Alternatively, adding /NODEFAULTLIB to the linker command line arguments also resolved the issue.
I'll add another possibility for future readers: Check if you're logging to stderr or stdout from an application with no console window (ie you linked with /SUBSYSTEM:WINDOWS). This can crash.
I had a GUI application where I logged to both stderr and a file in both debug and release, so logging was always enabled. I created a console window in debug for easy viewing of the logs, but not in release. However, if the VS debugger is attached to the release build, it'll automatically pipe stderr to the VS output window. So only in release with no debugger did it actually crash when I wrote to stderr.
To make things worse, printf debugging obviously didn't work, which I didn't understand why until I'd tracked down the root cause (by painfully bisecting the codebase by inserting an infinite loop in various spots).

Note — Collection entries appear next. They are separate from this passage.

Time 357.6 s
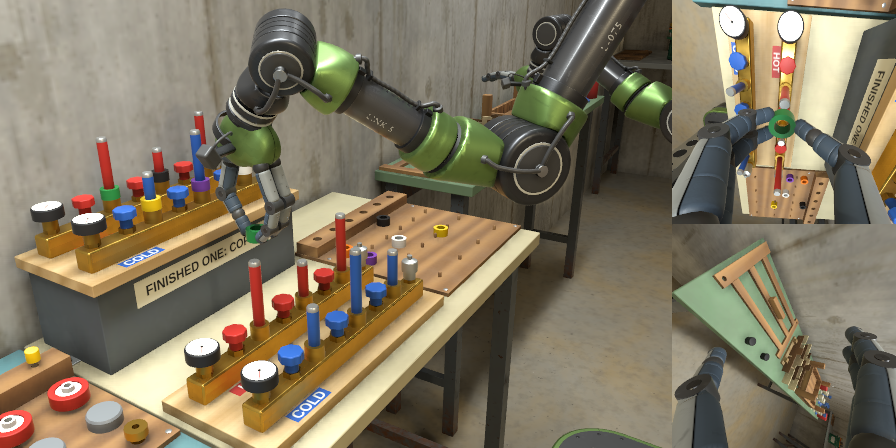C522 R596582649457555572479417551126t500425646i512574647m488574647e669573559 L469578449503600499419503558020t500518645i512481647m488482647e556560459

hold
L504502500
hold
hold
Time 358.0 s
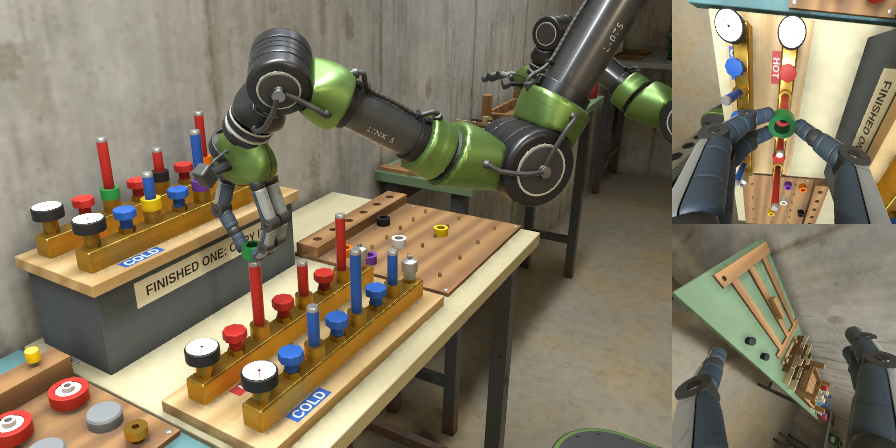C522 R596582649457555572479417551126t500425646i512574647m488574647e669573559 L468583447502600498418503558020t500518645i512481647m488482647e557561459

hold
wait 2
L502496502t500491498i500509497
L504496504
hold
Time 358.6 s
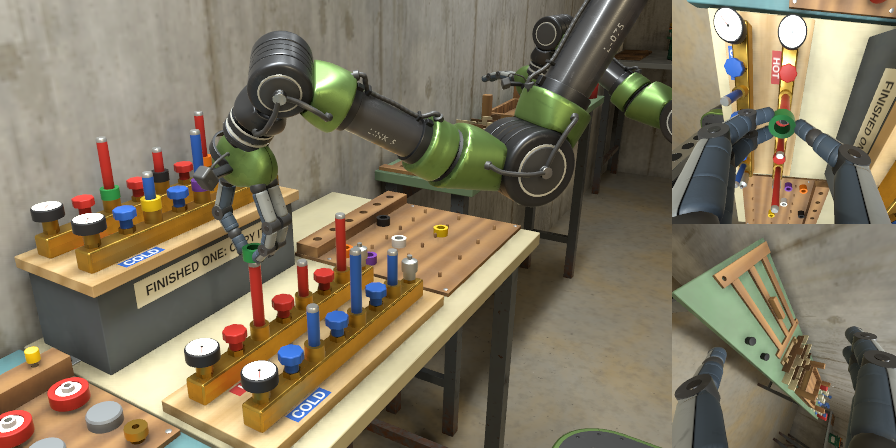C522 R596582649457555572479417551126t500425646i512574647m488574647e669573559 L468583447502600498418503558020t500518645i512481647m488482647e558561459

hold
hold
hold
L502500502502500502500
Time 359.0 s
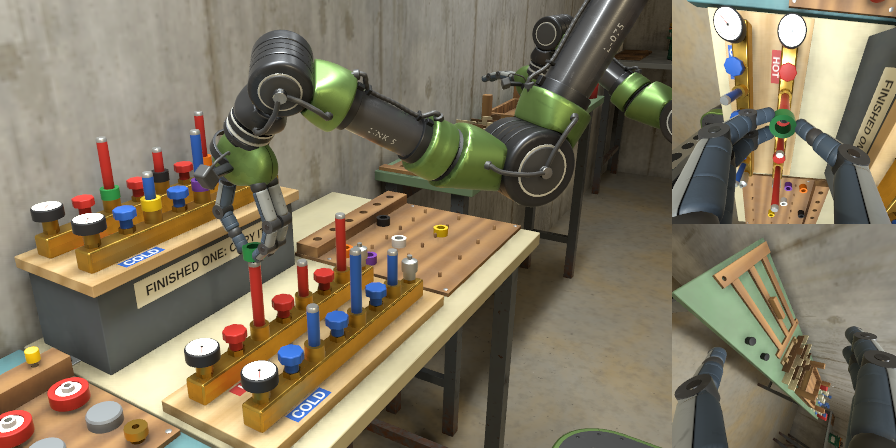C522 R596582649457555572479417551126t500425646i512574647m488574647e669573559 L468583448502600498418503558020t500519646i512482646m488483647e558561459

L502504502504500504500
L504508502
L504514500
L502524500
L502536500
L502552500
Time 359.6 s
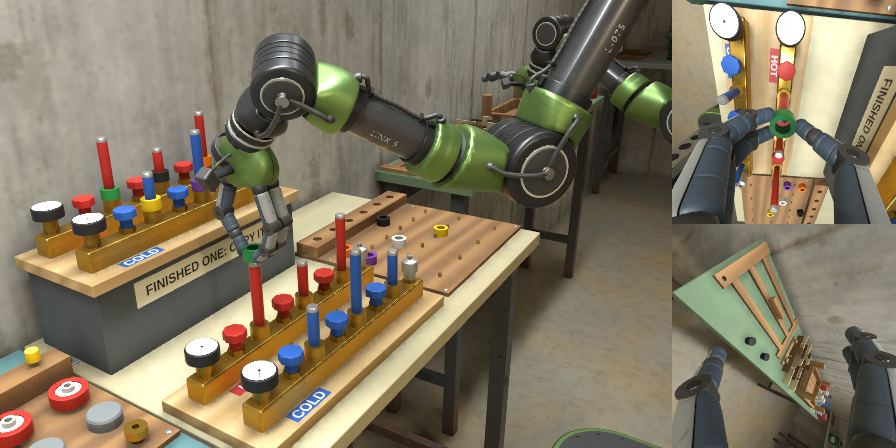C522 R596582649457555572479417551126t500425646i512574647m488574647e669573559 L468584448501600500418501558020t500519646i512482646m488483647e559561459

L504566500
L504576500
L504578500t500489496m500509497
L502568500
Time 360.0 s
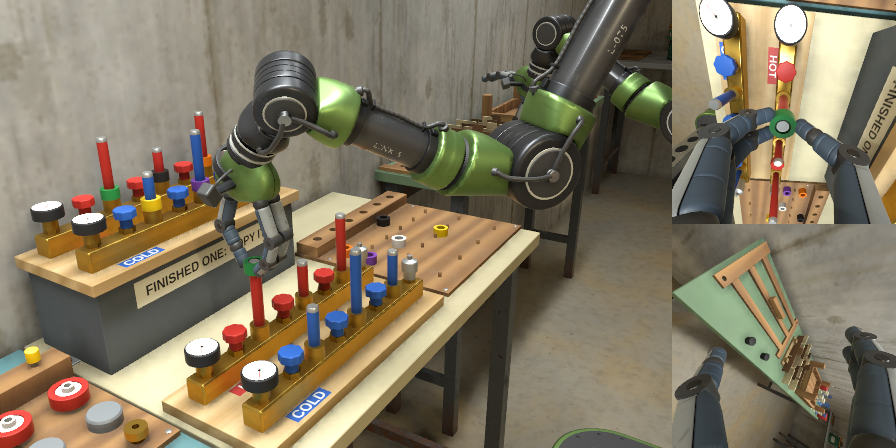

I had this error and vs crashed even when trying to !clean! my project. So I deleted the obj files manually from the Release directory, and after that it built just fine.
I agree with Rolf. Because reproducibility is so important, you shouldn't have a non-debug mode. All your builds should be debuggable. Having two targets to debug more than doubles your debugging load. Just ship the "debug mode" version, unless it is unusable. In which case, make it usable.